The purposes of this study were: (1) to
examine similarities and differences in the mix of physical therapy activities
used in rehabilitation among patients from different impairment groups and (2) to
examine whether the same physical therapy activities are associated with
functional improvement across impairment groups. DESIGN: This was a prospective
observational cohort study. METHODS: The study was conducted in inpatient
rehabilitation facilities. The participants were 433 patients with stroke, 429
patients with total knee arthroplasty (TKA), and 207 patients with traumatic
brain injury (TBI). Measures used in this study included: (1) the Comprehensive
Severity Index to measure the severity of each patient's medical condition, (2)

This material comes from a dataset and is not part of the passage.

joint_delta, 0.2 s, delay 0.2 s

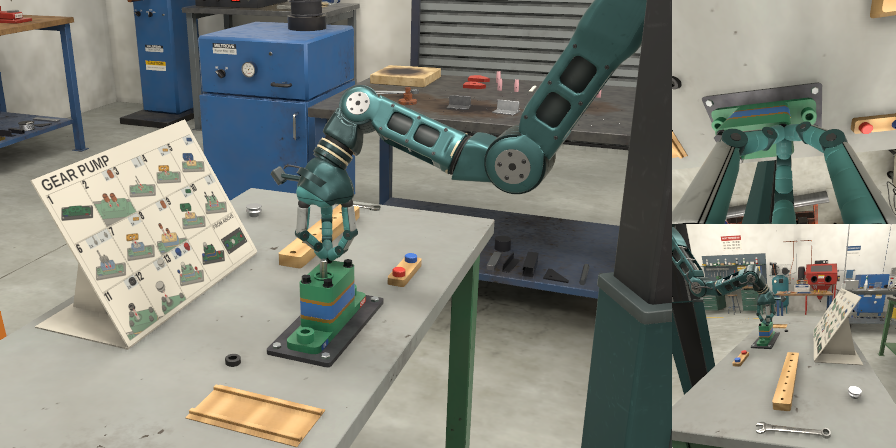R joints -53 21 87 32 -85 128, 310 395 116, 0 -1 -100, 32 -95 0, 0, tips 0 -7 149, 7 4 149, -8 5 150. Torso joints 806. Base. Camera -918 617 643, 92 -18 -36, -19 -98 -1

the Functional Independence Measure (FIM) to measure function, and (3)
point-of-care instruments to measure time spent in specific physical therapy
activities. RESULTS: All 3 groups had similar admission motor FIM scores but
varying cognitive FIM scores. Patients with TKA spent more time on exercise than
the other 2 groups (average=31.7 versus 6.2 minutes per day). Patients with TKA
received the most physical therapy (average=65.3 minutes per day), whereas the
TBI group received the least physical therapy (average=38.3 minutes per day).

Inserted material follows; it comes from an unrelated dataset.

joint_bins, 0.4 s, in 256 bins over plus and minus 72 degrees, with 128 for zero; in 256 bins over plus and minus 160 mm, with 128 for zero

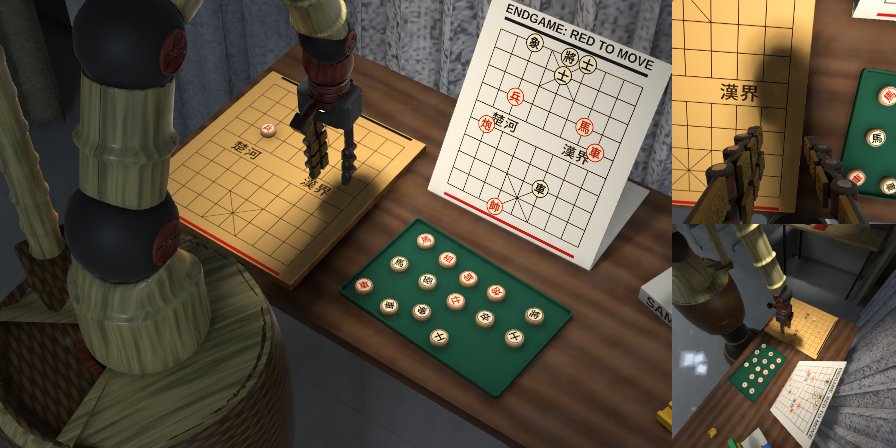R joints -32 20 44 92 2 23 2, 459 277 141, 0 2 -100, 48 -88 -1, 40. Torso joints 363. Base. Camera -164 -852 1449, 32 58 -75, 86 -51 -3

Multivariate analysis showed that only 2 physical therapy activities (gait
training and community mobility) were both positively associated with discharge
motor FIM outcomes across all 3 groups. Three physical therapy activities
(assessment time, bed mobility, and transfers) were negatively associated with
discharge motor FIM outcome. LIMITATIONS: The study focused primarily on physical
therapy without concurrently considering other therapies such as occupational
therapy, speech-language pathology, nursing care, and case management or the
potential interaction of these inputs. This analysis did not consider the
interventions that physical therapists used when patients participated in
discrete physical therapy activities. CONCLUSIONS: All 3 patient groups spent a
considerable portion of their physical therapy time in gait training relative to
other activities. Both gait training and community mobility are higher-level
activities that were positively associated with outcomes, although all 3 groups
spent little time in community mobility activities. Further research studies,
such as randomized clinical trials and predictive validity studies, are needed to
investigate whether higher-level or more-integrated therapy activities are
associated with better patient outcomes.